Move Stream.query() implementation down to C++ #15737

mrshenli · 2019-01-04T17:29:12Z

Pushing up this small PR to check if I am doing the right thing. If correct, more will follow for other Stream APIs. Questions will be added inline.

mrshenli · 2019-01-04T17:30:09Z

torch/cuda/streams.py

@@ -75,13 +75,7 @@ def query(self):
        Returns:
            A boolean indicating if all kernels in this stream are completed.
        """
-        with torch.cuda.device(self.device):
-            res = cudart().cudaStreamQuery(self)
-            if res == cudaStatus.ERROR_NOT_READY:


Do we already have an error checking implementation in C++ that I can call? Or should I just return cudaError_t and keep the error checking in Python? Or implement it using AT_CHECK?

mrshenli · 2019-01-04T17:30:22Z

torch/csrc/cuda/Stream.cpp

@@ -51,6 +60,7 @@ static struct PyMemberDef THCPStream_members[] = {
 };

 static PyMethodDef THCPStream_methods[] = {
+  {(char*)"__query__", (PyCFunction)THCPStream_query, METH_NOARGS, nullptr},


Is the name __query__ appropriate?

~~Or maybe should I remove query() in streams.py and directly exposing this _CudaStreamBase API as query?~~ Maybe not, otherwise we wouldn't have Python docs.

You can add Python docstrings to C functions using torch._C._add_docstr. For example, see torch/_torch_docs.py which adds documentation to the torch.xxx functions.

I think you can do the same thing from torch/cuda/streams.py to add documentation to functions on the base C class.

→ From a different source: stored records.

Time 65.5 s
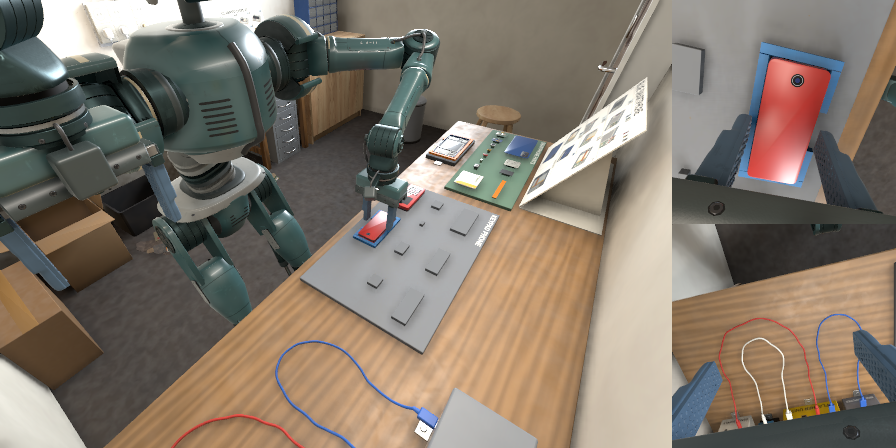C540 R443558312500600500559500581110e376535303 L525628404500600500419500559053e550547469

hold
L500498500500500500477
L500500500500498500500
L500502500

Does it mean it is preferred to completely remove query() implementation in torch/cuda/streams.py?

Let me try the following:

completely remove query() from torch/cuda/streams.py.

Create a new torch/cuda/_stream_docs.py file, and use _add_docstr to add query() docs

import torch/cuda/_stream_docs.py in torch/cuda/__init__.py

I think it's slightly better to put the documentation near the code in torch/cuda/streams.py than in a separate torch/cuda/_stream_docs.py.

The _torch_docs.py is a special case because there are so many torch functions and torch/init.py is rather large.

facebook-github-bot

@mrshenli has imported this pull request. If you are a Facebook employee, you can view this diff on Phabricator.

ngimel · 2019-01-04T18:25:50Z

torch/csrc/cuda/Stream.cpp

+static PyObject * THCPStream_query(THCPStream *self) {
+  HANDLE_TH_ERRORS
+
+  THCPModule_setDevice(self->device);


Please use deviceGuard, you cannot just change device (context manager in the python implementation restored original device)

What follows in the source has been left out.